Segundo a Procuradoria Regional do Trabalho (PRT) da 15ª Região, o empregador não poderia manter atividade produtiva dentro de estabelecimento prisional, ou, no máximo, a força de trabalho dali oriunda não poderia superar o equivalente a 10% dos empregados vinculados à empresa. A PRT pediu ainda que fosse fixada uma multa em caso descumprimento dessas obrigações, além do pagamento de indenização a título de danos causados aos direitos difusos e coletivos dos trabalhadores. O recorrente defendeu que compete ao Judiciário Trabalhista a análise da matéria.

A ré, por sua vez, afirmou que o trabalho dos presos nos serviços de colagem manual de embalagens está substituindo o de trabalhadores "cooperados", os quais o empregador deixou de utilizar, após firmar termo de ajuste de conduta. Com informações da Assessoria de Imprensa do TRT-15.

Processo 41600-72.2009.5.15.0024 RO

Leia a íntegra da decisão

PROCESSO N.º 0041600-72.2009.5.15.0024
RECURSO ORDINÁRIO – 4ª CÂMARA
RECORRENTE: MINISTÉRIO PÚBLICO DO TRABALHO – PROCURADORIA REGIONAL DO TRABALHO DA 15ª REGIÃO
RECORRIDO: IMPRESSORA BRASIL LTDA.
ORIGEM: 1ª VARA DO TRABALHO DE JAÚ

JUIZ: JOSÉ ROBERTO THOMAZI
SENTENCIANTE

Competência da Justiça do Trabalho. Ação civil pública. À luz do artigo 114 da Constituição Federal, esta Especializada é competente para apreciar ação civil pública que busca tutela jurisdicional visando restringir a atuação empresarial
na utilização de mão-de-obra carcerária, de modo a evitar a exploração em detrimento dos próprios detentos e da sociedade economicamente ativa da localidade.

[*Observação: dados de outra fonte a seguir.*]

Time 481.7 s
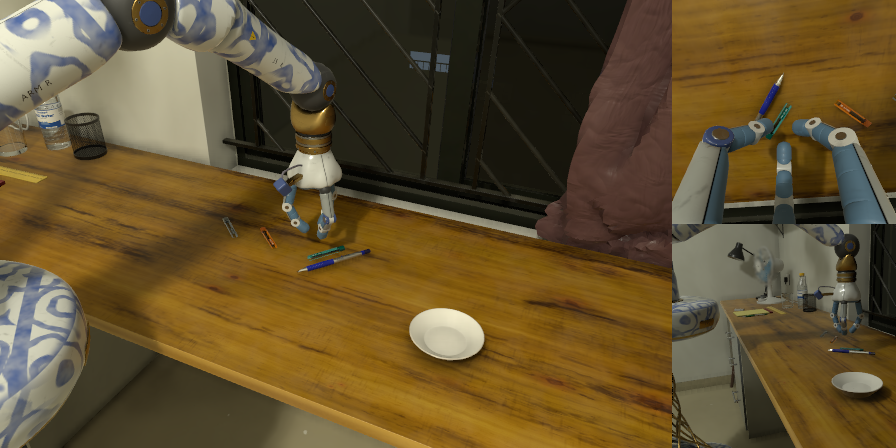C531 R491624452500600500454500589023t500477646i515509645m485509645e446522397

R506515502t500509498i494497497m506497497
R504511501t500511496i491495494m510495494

Trata-se de recurso ordinário interposto pelo requerente, às fls. 261/267, em face da r. sentença de fls. 252/253, que reconheceu a incompetência absoluta da Justiça do Trabalho para apreciar a ação civil pública proposta, em que a Procuradoria Regional do Trabalho da 15ª Região busca seja determinado à empresa requerida que se abstenha de manter atividade produtiva dentro do estabelecimento prisional e executada por mão-de-obra carcerária ou, alternativamente, que se abstenha da utilização de mão-de-obra carcerária em percentual superior a 10% do número de empregados da empresa, com a fixação de multa diária para a hipótese de descumprimento da obrigação de fazer, além do pagamento de indenização a título de danos causados aos direitos difusos e coletivos dos trabalhadores. Sustenta a recorrente a competência desta Especializada para conhecer da matéria posta na inicial, diante dos evidentes aspectos trabalhistas que envolvem a questão, na medida em que os procedimentos adotados pela requerida atenta contra o ordenamento jurídico laboral e o direito difuso dos trabalhadores livres.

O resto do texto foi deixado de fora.